I teach all different age groups via substitute teaching-
I love going back to the Christian preschool I used to work at full time because I hear all the time, "please, thank you, etc...."
when I go to public schools, I have to remind the kids constantly about this...I insist on it.
I know a certain set of grandparents that never hear thank you for anything- (it still only costs $.34 for a stamp, right?)well, they are very hurt and I believe, will not send any more gifts or anything-
I guess you could blame the parent for not teaching the children these common manners-but, at what point do you say the child is old enough to make this decision to not acknowledge good things coming to them from others?
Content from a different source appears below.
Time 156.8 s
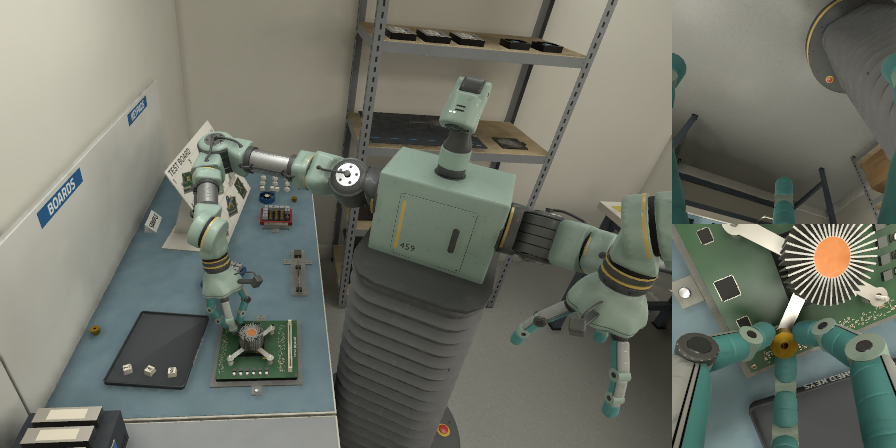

At what point do you hold the child responsible?
 

usmcfamily

Senior Member
You have a point but unfortunately for the most part in today's society the answer is NEVER -- seems no one is held responsible for ANYTHING anymore -- just go get a therapist to help you blame someone else (no offense to those having therapists -- I saw one in my teens after my parent's divorce so I know what a good service they CAN provide but today it seems they are more of an excuse factory than anything else -- teaching people to blame everyone but themselves........jmo)
 

Grace_Adler

Senior Member
I was wondering about sending that gift money through CSE. How does that work? All payments here are sent to one centralized collections dept at the state capital. From what I understand whatever extra money there is in the account is not sent to the CP. They only get what the court order specifies...no more no less..any extra just rolls over and the NCP is given credit for it. Do you have to contact the office or something and let them know? Even so I'm not sure they will do it because the system is set up to send a certain payment monthly.